California’s inspector general launched a probe into Gardner’s supervision history and found multiple missed chances to send him back to prison. The watchdog agency’s report concluded that the state’s corrections and rehabilitation department failed to identify a felony that “could have returned him to prison and thereby potentially prevented him from murdering two young girls and assaulting another victim.”

Those violations included being within 100 yards of places where children congregate and living within a half‑mile of a school. The inspector general recommended reforms including wider use of GPS exclusion zones and hiring trained technology specialists to interpret GPS data and system alerts so agents could respond quickly when high‑risk offenders entered restricted areas or showed suspicious movement patterns.

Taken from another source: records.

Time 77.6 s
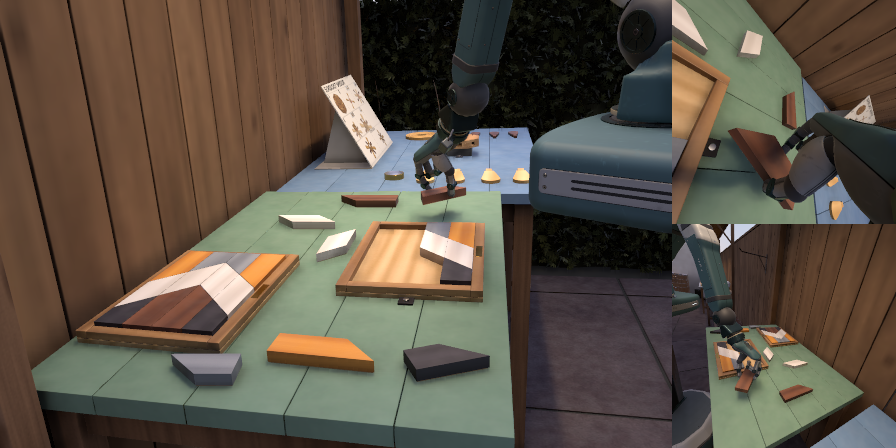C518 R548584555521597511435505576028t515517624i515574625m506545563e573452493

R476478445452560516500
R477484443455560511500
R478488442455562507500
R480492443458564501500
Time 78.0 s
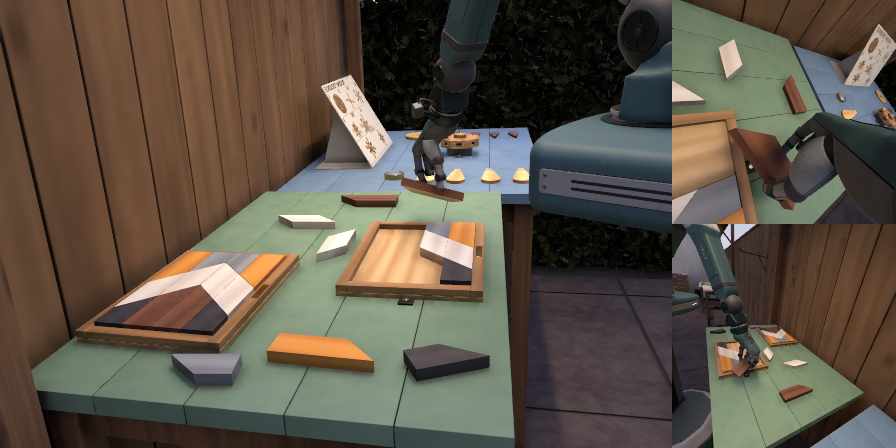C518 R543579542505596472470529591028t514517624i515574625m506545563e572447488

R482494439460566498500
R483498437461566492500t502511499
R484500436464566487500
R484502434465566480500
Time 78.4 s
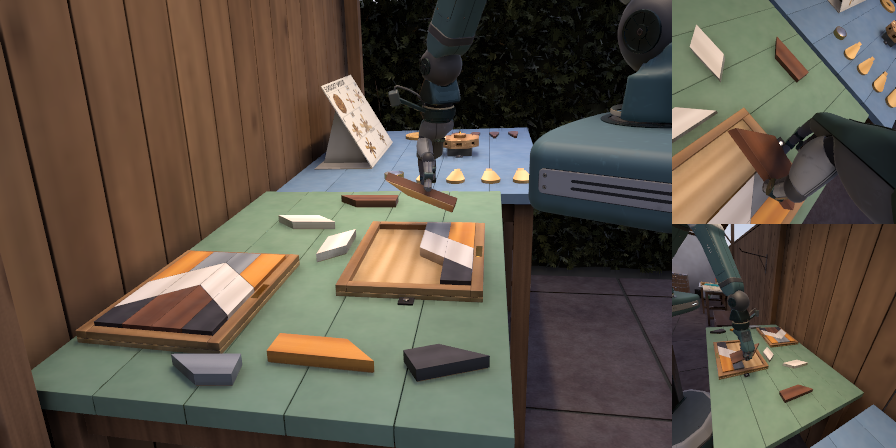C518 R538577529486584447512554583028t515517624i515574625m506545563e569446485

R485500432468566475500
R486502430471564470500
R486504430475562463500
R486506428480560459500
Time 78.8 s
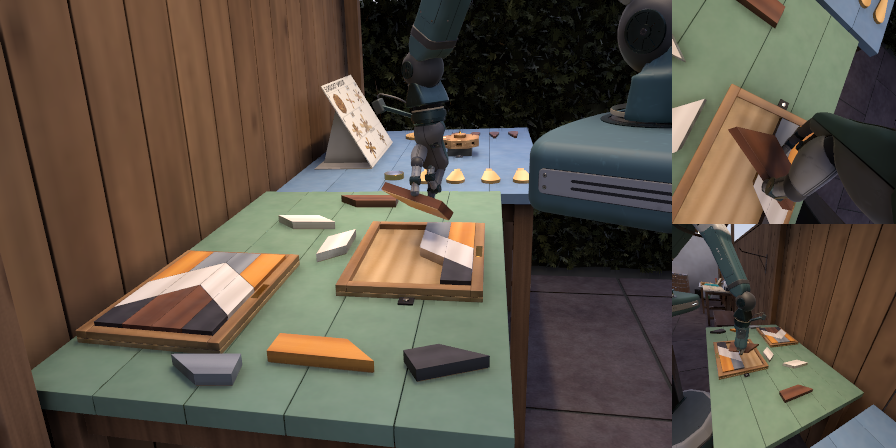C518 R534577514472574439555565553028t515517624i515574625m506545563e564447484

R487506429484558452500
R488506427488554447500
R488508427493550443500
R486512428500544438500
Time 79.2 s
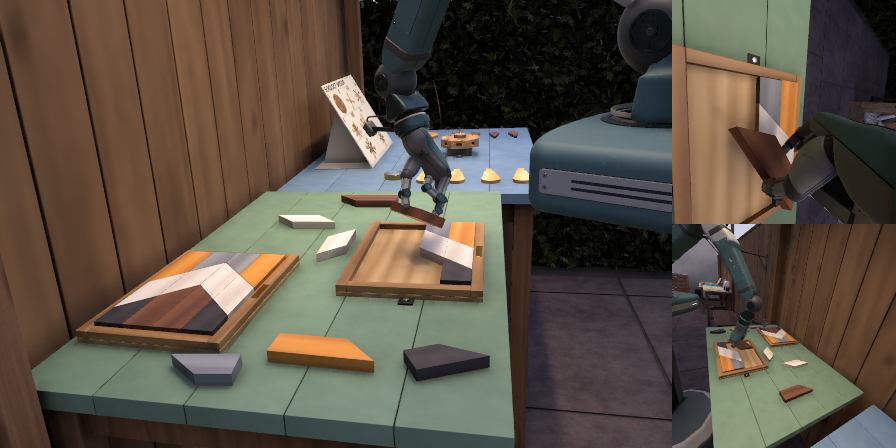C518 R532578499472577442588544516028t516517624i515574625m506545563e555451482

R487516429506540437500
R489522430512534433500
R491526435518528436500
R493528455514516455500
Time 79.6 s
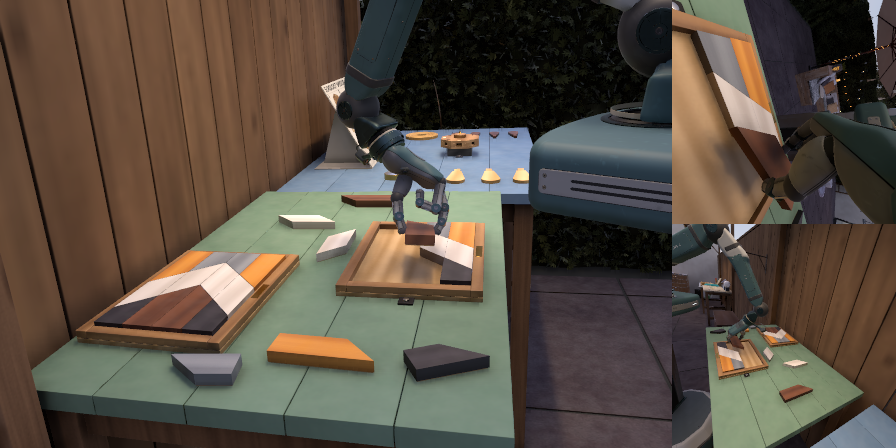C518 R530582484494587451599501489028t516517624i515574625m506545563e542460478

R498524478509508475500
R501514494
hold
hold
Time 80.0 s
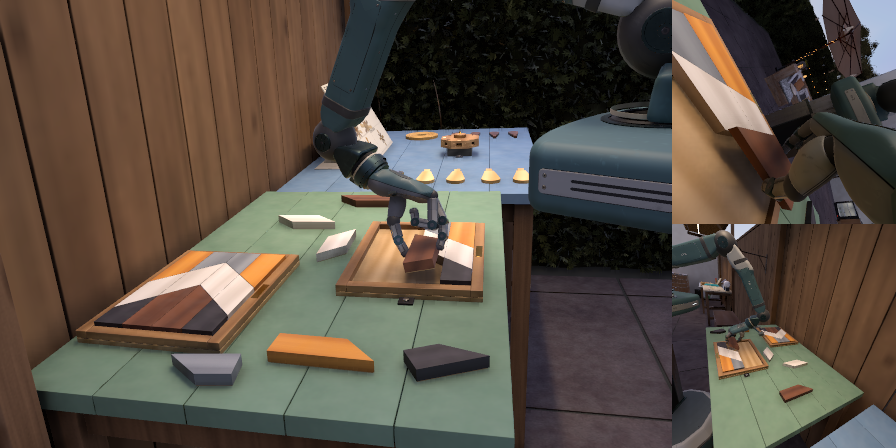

For Stephan—then head of the San Diego DA’s Sex Crimes and Human Trafficking Division—the case affirmed her belief that California needed tougher penalties. She lobbied for Chelsea’s Law, a measure backed by the teen’s parents that passed the same year Chelsea was killed. It targeted the highest‑risk child sex offenders with tougher sentencing and tighter controls.

First, it created a one‑strike provision for the most serious crimes against victims under 18, Stephan notes. “It allowed prosecutors to seek life without parole for horrific crimes, especially the raping of children, even if it was an individual’s first offense,” she says. “It gave my office the tools to essentially prevent these predators from hurting another child even if the person doesn’t have a prior record.”

Chelsea’s Law also mandated lifetime parole with GPS monitoring for those convicted of sexual crimes against children younger than 14. “They [are regularly monitored] to see if they're viewing child pornography,” Stephan says. “It allowed for more control and oversight with longer parole periods.”

Additionally, a third component of the law makes it a misdemeanor and parole violation for a convicted sex offender to be found near a park children frequent.

The San Diego district attorney has used the law extensively. “Since 2010, my office has charged 537 individuals under Chelsea's law statutes,” Stephan says. “About an average of 40 cases a year end up with a Chelsea's law charge.”

Chelsea’s Law In Action

For Moses Castillo, a Los Angeles private investigator who spent more than 20 years in the Los Angeles Police Department’s sex crimes unit, Chelsea’s Law speaks directly to what went wrong with Gardner. The law was created to stiffen up sentencing, parole supervision, risk management and public safety protections.

“Because of the sentencing guidelines before 2010, he wasn't locked up forever,” he tells A&E Crime + Investigation. “Had he received true punishment, Chelsea and Amber would be alive today.”

The law vastly improved GPS monitoring practices, Castillo says. In his second career, he works with victims who pursue civil sexual assault lawsuits. In one of his cases, he worked with a parole officer in limiting a sex offender’s possible contact with one of his clients.

“The parole agent created a virtual fence, if you will,” he says. “So, if the sex offender accidentally or inadvertently penetrated the fence, the parole agent was alerted and put a stop to it right away.”

Stephan points to a recent San Diego case as an example of Chelsea’s Law at its best. Brittney Lyon, a 31-year-old babysitter, used an online profile to target developmentally disabled toddlers and young girls. Lyon also gave access to the children to her boyfriend, Samuel Cabrera, “who was an evil predator,” Stephan says.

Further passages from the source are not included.